しかし考える間もなかった。Facebookで非表示にするだけでわたしの誕生日はこの世から抹殺されて気持ちがよかった。簡単だ、すばらしい。中学生や高校生の頃は手帳に書いたりケータイのカレンダーに登録したりして覚えていたなぁと思い出す。今はSNSに集約されてるからそこだけ絶ってしまえばあとは簡単なんだね。よいことだ。そういうのを、わたしはよいことだと思う。クリック1つで存在を消しされるのも、誰かの生き死にすらわからなくなるのも。デジタルデータはもろくて儚くて全然確かじゃない。

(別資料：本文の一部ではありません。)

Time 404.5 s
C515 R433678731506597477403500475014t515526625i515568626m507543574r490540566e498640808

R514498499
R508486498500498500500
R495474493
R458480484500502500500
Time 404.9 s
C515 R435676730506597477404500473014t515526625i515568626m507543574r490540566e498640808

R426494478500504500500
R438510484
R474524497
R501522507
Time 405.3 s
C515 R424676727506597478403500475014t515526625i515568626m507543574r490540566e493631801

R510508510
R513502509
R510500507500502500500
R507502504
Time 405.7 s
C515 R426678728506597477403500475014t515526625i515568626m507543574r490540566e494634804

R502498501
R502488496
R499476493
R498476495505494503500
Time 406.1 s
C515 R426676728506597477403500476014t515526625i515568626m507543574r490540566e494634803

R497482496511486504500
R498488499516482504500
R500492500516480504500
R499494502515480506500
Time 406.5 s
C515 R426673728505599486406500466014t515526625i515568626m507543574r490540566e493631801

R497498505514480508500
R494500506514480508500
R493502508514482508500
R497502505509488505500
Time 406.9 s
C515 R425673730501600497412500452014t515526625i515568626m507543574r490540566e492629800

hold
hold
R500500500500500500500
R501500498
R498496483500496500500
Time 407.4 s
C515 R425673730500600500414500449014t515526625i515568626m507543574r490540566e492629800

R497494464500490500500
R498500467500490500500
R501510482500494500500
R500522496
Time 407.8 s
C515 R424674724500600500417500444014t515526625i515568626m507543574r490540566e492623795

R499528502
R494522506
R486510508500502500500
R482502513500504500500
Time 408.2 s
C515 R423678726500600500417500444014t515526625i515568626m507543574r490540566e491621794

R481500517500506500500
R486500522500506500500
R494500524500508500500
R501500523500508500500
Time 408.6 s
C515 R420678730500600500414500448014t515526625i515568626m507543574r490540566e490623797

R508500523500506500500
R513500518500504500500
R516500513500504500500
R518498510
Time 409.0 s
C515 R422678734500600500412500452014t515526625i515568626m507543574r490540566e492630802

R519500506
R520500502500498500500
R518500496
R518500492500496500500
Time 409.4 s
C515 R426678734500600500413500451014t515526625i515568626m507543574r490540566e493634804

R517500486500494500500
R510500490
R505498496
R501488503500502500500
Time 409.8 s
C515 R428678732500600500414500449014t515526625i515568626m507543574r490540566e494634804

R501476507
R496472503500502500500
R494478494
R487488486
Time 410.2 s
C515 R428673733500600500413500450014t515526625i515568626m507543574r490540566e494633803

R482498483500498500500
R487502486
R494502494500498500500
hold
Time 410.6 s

次の朝、「ついに四捨五入したら30だ」とほうれん草のおひたしを引き上げながらつぶやいたら「そんなこと言ったら十の位で四捨五入したらゼロだろ」とコーヒーに牛乳を注ぎながら間髪入れずに返された。この父にして、と思った。この人に今まで育てられたのだ。

ゼロ歳のわたしが今年も幸せに生きられるよう、自給自足で鼓舞していこう。また1年が始まる。